I think a great deal of fantasy writing deals with ‘what-ifs’ as well, but from a much wider perspective than a single departure from our true timeline. The most obvious change is a universe in which magic works, but I think the more important change is the resetting of cultures and societies in a secondary world, and doing it in a way that gives rise to a new historical “pattern”. These cultures usually remain broadly recognisable – medieval European or classical Chinese, for example – but the new pattern generates enormous potential for storytelling. These are not potpourri worlds, with elements thrown together in an attempt to create something that appears new, but worlds with texture and time on their side because most readers bring with them their own experience and knowledge of the past.
As a writer, one of the most appealing aspects of world building is the chance to create a brand new history. In these secondary worlds, even with overtly familiar cultures, there is no predicting how those cultures will interact with each other in the new setting, and certainly for the reader there is no way of predicting how their futures will play out.
In the Chronicles of Kydan I created two societies modelled on those that evolved during the early stages of the Renaissance. The first – the Hamilayan Empire – is a slave-reliant, magic-wielding society with political echoes of Renaissance kingdoms such as France and the Holy Roman Empire, while the second – the trading city of Kydan – is based on the independent city-states that flowered in northern Italy at the same time.[2]
I think the Renaissance is a naturally fertile ground for story-telling, with societies moving from a late medieval to an early modern framework while using much older classical civilisation as an influence. Talk about pattern-finding.
As happens with all writers, I’m constantly asked where the ideas from my stories come from, but it seems strange to me that anyone who loves reading history is not overwhelmed by ideas for good stories. The more history I read the more stories I want to write, and with its potential for weaving new cloth from old, fantasy has always seemed the best way to express that want.
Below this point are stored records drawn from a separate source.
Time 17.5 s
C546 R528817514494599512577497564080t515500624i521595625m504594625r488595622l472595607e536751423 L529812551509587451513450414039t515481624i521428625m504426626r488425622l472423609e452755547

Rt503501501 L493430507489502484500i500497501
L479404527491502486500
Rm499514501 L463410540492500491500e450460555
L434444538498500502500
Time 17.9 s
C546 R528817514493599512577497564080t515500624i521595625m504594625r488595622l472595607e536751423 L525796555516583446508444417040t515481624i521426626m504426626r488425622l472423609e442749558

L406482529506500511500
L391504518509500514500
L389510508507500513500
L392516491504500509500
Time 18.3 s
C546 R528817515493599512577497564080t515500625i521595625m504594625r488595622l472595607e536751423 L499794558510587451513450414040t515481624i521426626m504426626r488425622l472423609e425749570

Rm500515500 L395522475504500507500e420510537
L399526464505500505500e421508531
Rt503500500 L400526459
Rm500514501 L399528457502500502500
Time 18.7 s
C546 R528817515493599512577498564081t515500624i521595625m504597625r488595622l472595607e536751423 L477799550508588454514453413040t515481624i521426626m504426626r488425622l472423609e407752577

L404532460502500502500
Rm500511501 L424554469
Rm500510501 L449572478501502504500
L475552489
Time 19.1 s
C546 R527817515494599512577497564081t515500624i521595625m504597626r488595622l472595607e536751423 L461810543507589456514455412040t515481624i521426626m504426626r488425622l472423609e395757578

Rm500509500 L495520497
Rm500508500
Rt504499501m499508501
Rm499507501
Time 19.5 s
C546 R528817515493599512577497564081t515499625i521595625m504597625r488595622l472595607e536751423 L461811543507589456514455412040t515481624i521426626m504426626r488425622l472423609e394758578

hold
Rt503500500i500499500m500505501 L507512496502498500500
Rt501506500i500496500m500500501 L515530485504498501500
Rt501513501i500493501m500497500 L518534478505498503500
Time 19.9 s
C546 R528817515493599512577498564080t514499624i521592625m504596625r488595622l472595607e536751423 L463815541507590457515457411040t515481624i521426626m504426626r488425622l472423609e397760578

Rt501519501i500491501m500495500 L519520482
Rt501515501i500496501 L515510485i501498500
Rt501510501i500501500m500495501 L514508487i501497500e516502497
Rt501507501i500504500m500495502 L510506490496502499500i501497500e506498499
[1] Actually, a quick check with Wikipedia indicates this quote sounds like something Mark Twain would have said, but cannot be sourced. What he actually wrote about history was: ‘It is not worth while to try to keep history from repeating itself, for man's character will always make the preventing of the repetitions impossible.’ Which actually scans like something Twain should have rephrased.
[2] When I started the trilogy I had more in mind the ancient Greek city-state as a model for Kydan rather than Milan or Florence, but as the story progressed Kydan itself progressed until the fit was more natural. Writing often works this way, which is one of its wonders and joys.